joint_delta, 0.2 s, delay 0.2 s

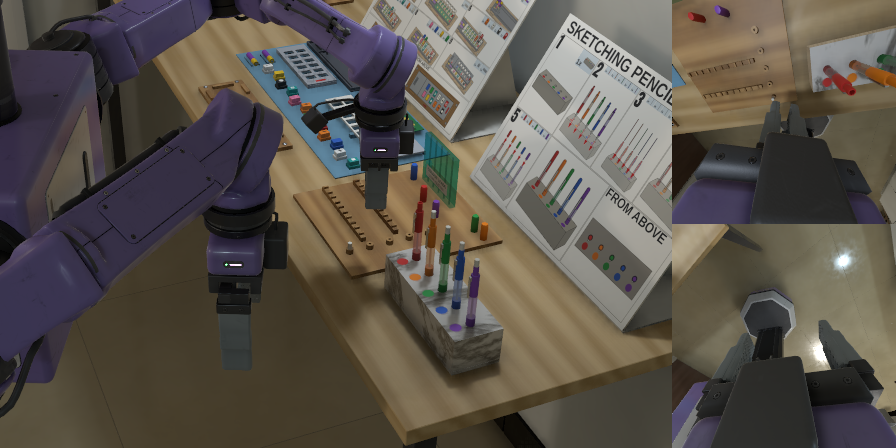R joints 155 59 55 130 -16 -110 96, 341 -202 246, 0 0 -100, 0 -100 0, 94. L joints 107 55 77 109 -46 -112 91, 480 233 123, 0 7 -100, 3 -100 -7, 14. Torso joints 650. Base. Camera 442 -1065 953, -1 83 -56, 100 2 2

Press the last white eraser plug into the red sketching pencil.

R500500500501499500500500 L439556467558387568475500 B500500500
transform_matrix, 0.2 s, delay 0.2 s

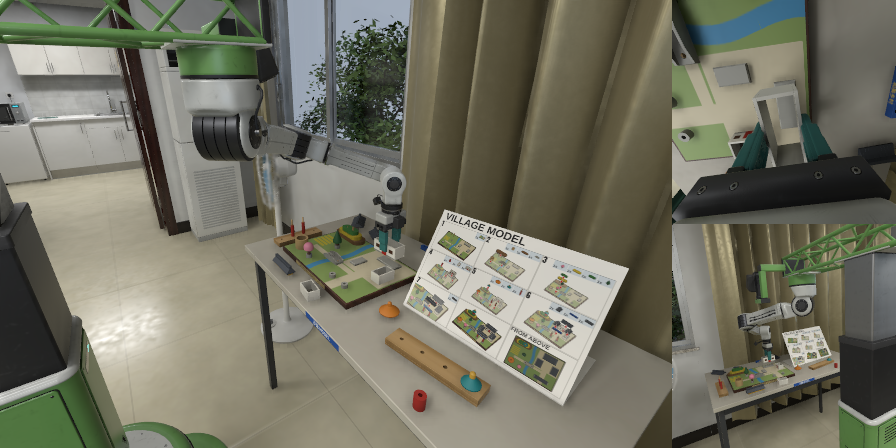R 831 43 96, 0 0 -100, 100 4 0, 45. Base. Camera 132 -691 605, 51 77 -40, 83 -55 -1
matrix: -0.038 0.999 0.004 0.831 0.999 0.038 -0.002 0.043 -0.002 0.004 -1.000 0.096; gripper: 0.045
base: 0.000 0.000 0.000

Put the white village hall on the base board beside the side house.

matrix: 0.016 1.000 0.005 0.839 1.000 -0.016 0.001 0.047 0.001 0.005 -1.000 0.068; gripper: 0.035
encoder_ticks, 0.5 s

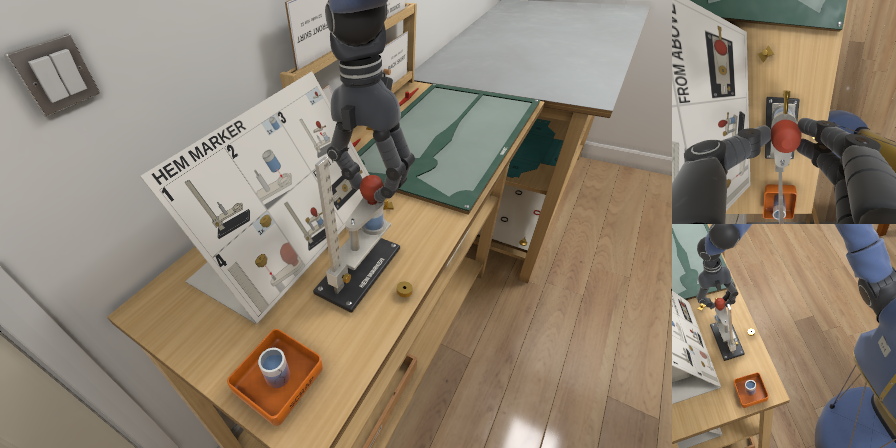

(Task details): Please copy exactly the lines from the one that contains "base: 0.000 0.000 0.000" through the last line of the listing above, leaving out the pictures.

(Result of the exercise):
base: 0.000 0.000 0.000

Put the white village hall on the base board beside the side house.

matrix: 0.016 1.000 0.005 0.839 1.000 -0.016 0.001 0.047 0.001 0.005 -1.000 0.068; gripper: 0.035
encoder_ticks, 0.5 s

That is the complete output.